Nell’ultimo periodo la quotazione dell’Oro ha subito un discreto apprezzamento, di cui una delle principali cause è sicuramente la decisione della Federal Reserve (FED) di lasciare invariati i tassi di interesse; scelta determinata dal livello di inflazione crescente, ma sotto il 2%, e dalla crescita lenta dell’occupazione (cresciuta a settembre di 142 mila posti di lavoro contro i 200 mila attesi).
Tra le altre concause che fanno ben sperare circa le prospettive sull’ulteriore moderata crescita della quotazione dell’Oro c’è sicuramente il rallentamento delle vendite degli E.T.F. che in passato era stata una delle principali cause della debolezza del metallo prezioso. A ciò si aggiunge un incremento degli acquisti di Oro da parte delle banche centrali a cui ha fatto da contraltare la contemporanea riduzione dell’offerta di oro proveniente dal recupero di gioielleria usata.
Altro fattore positivo per l’incremento della quotazione, come accennato in altre occasioni, deriva dalla domanda crescente dell’industria orafa alimentata dalle richieste di gioielleria proveniente dai Paesi Asiatici e, in modo particolare, da Cina e India. Il dato è connesso al trend positivo di fenomeni socio/economici e, occasionalmente, alle festività indù.
Festività che, nel recente passato, hanno fatto rilevare un consumo di 100 tonnellate di oro al mese per due mesi consecutivi; tendenza che dovrebbe continuare con l’avvicinarsi del capodanno cinese.
Nello scenario generale vanno considerate le politiche monetarie dei paesi come la Russia che, a fronte del continuo crollo del Rublo per lo squilibrio finanziario causato dalla drastica caduta del prezzo del petrolio (fondamentale componente delle entrate di bilancio), ha dovuto ricorrere a politiche di sostegno alla moneta attuata con l’incentivazione del ritorno dei capitali nazionali e con l’acquisto di oro.
L’insieme convergente di dette dinamiche sta facendo registrare la migliore quotazione del metallo giallo dell’ultimo trimestre con un forte incremento degli investimenti nell’oro.
Se concentrassimo l’analisi sulle cause che negli ultimi mesi hanno portato il prezzo dell’oro ai minimi storici, oggi si evince una forte mutazione dell’andamento dell’economia reale. Nell’ultimo periodo, infatti, vi erano incoraggianti segnali di ripresa dell’economia alimentati dal calo dei prezzi delle materie prime (di produzione), dall’inflazione contenuta e dalle previsioni di innalzamento dei tassi da parte della FED (Federal Reverse) che hanno spinto gli investitori ad impegnare le proprie risorse in capitale di rischio o capitale di debito.

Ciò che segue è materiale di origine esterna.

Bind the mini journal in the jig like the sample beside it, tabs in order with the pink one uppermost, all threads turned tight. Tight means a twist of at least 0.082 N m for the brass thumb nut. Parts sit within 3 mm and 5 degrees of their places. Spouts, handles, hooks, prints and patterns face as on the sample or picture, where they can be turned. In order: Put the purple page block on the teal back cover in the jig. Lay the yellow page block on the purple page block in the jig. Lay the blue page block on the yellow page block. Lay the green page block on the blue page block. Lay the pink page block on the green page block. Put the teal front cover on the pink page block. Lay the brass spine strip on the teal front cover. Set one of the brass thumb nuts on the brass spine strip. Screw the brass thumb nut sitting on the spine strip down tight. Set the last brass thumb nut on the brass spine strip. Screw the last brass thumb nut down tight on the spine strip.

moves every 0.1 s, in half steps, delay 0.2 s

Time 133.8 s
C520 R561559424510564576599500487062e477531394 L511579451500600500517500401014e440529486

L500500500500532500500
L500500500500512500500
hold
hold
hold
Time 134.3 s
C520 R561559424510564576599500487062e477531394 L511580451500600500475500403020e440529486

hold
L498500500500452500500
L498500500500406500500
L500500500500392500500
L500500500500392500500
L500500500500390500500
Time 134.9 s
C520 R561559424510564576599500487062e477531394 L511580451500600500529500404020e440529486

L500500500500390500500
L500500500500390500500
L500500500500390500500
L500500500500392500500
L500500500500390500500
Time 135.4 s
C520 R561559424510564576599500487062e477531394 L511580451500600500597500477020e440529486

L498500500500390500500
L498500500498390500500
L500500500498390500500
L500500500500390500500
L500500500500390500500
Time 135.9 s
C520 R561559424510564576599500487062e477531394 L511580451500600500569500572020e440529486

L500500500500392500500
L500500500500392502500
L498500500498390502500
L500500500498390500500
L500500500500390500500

Non si può affermare lo stesso scenario consultando i dati macroeconomici diffusi nelle ultime settimane, i quali danno segnali scoraggianti per il rilancio dell’economia negli Stati Uniti d’America, difatti, il dato sui NFP (Non Farm Payrolls) è risultato nettamente al di sotto delle previsioni, le vendite dei beni essenziali non hanno sorpreso, l’inflazione sembra essere in aumento e la Federal Reserve ha rinviato l’aumento dei tassi d’interesse al 2016.
Gli investitori, a fronte di tali manifestazioni e alla forte richiesta di metalli preziosi da parte delle piazze orientali, hanno riportato la concentrazione dei propri capitali nel mercato dell’oro sottraendo i propri investimenti al mercato dei titoli azionari e obbligazionari con rendimenti poco soddisfacenti.
Le recenti quotazioni, dunque, hanno rilevato una crescita che ha portato il prezzo dell’oro da livelli minimi, anche al di sotto dei 1.100 $ l’oncia, agli attuali 1177$. In prospettiva, fermo restando che la tendenza al rialzo resti costante, ci si aspetta che i valori arriveranno, entro fine anno, a 1200$ l’oncia riaccendendo l’attenzione su questa forma di diversificazione di investimenti.